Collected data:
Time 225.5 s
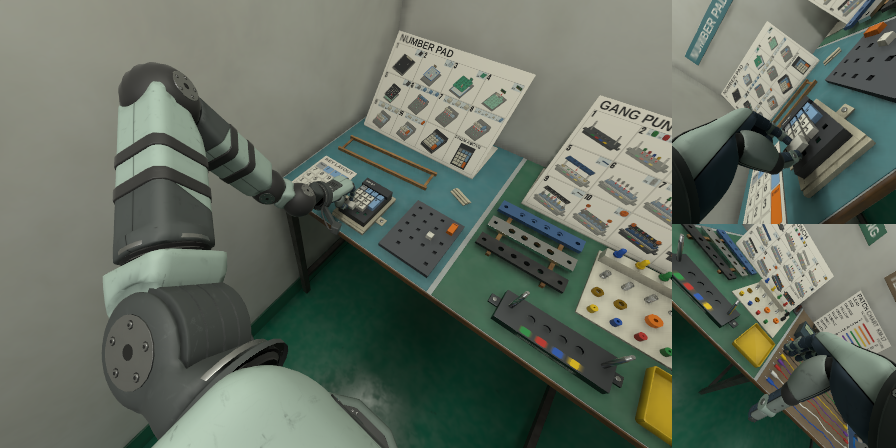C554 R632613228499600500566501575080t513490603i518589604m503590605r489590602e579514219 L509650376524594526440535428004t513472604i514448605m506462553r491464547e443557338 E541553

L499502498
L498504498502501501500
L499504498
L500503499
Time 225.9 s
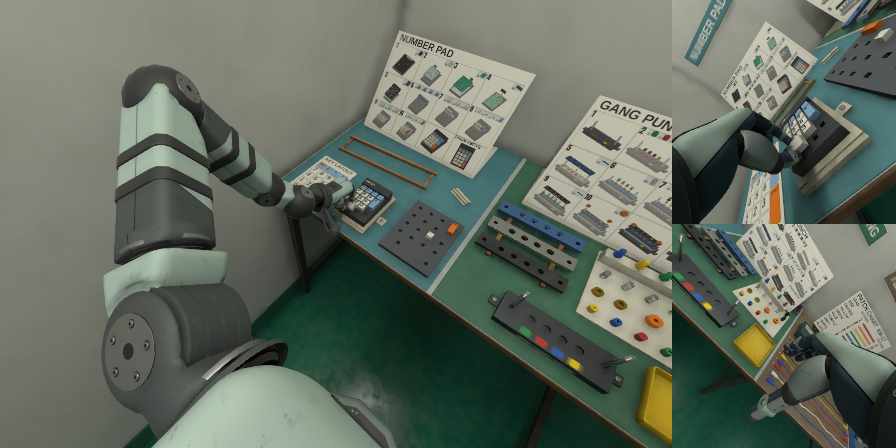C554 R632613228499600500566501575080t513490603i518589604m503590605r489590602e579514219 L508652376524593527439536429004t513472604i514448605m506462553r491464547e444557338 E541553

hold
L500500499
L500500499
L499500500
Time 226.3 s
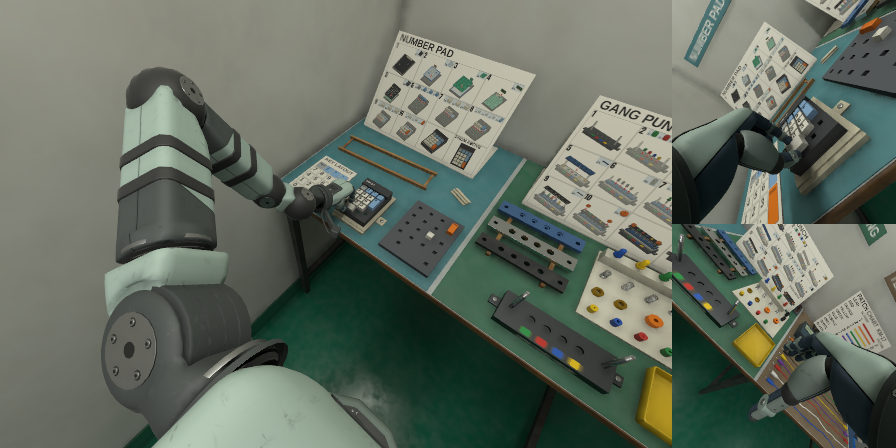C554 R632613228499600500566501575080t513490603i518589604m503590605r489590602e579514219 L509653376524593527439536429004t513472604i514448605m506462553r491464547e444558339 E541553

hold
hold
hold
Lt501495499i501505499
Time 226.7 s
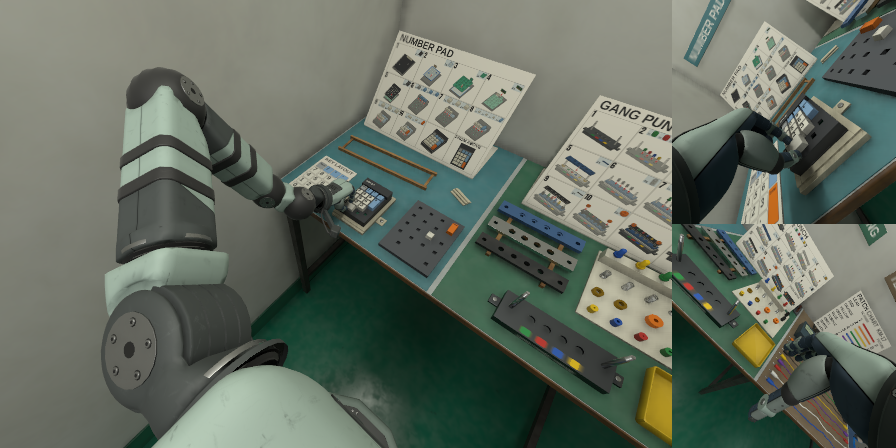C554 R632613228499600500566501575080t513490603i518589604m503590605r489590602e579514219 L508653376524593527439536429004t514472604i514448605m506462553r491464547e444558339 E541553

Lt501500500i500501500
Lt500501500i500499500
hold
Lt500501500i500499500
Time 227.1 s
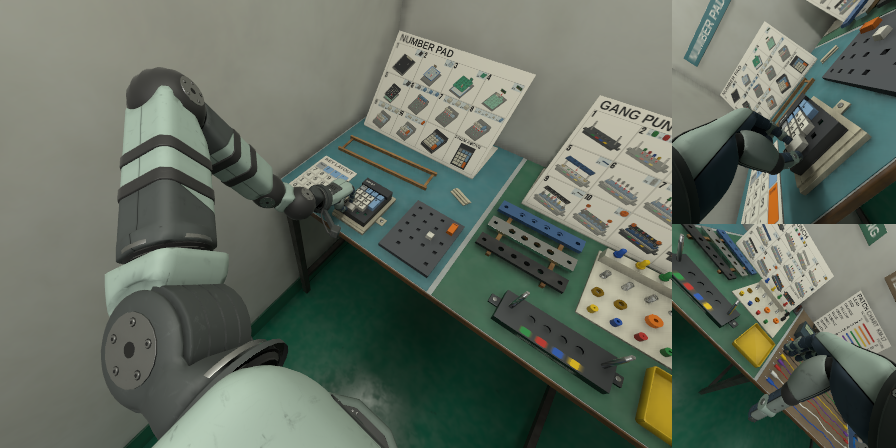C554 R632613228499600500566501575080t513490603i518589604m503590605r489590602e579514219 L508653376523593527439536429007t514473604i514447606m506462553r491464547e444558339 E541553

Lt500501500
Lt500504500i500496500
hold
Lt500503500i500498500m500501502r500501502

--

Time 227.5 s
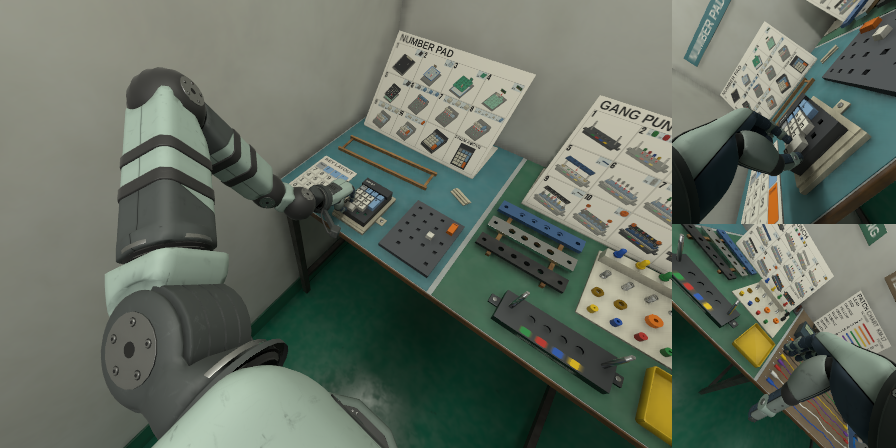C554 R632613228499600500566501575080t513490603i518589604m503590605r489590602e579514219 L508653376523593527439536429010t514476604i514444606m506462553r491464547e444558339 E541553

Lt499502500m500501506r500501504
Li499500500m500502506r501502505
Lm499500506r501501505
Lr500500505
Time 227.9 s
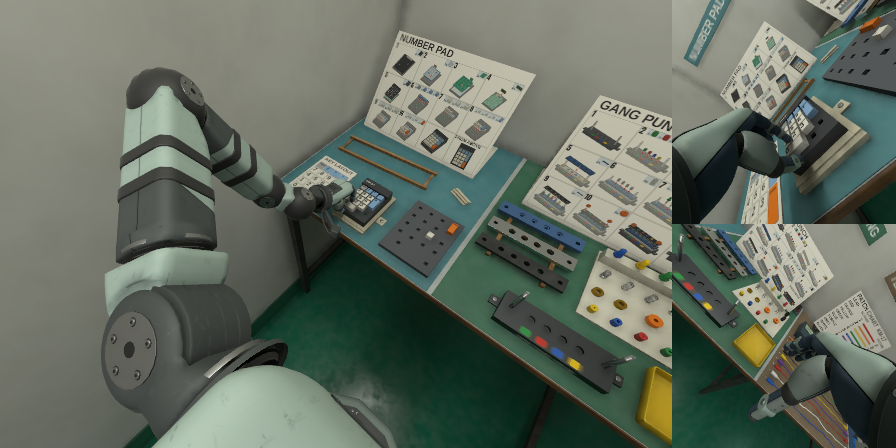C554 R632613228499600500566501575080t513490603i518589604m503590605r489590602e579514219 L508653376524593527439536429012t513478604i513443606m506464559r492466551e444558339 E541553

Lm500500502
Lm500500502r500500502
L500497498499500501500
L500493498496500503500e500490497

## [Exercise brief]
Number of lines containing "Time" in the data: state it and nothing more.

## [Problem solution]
7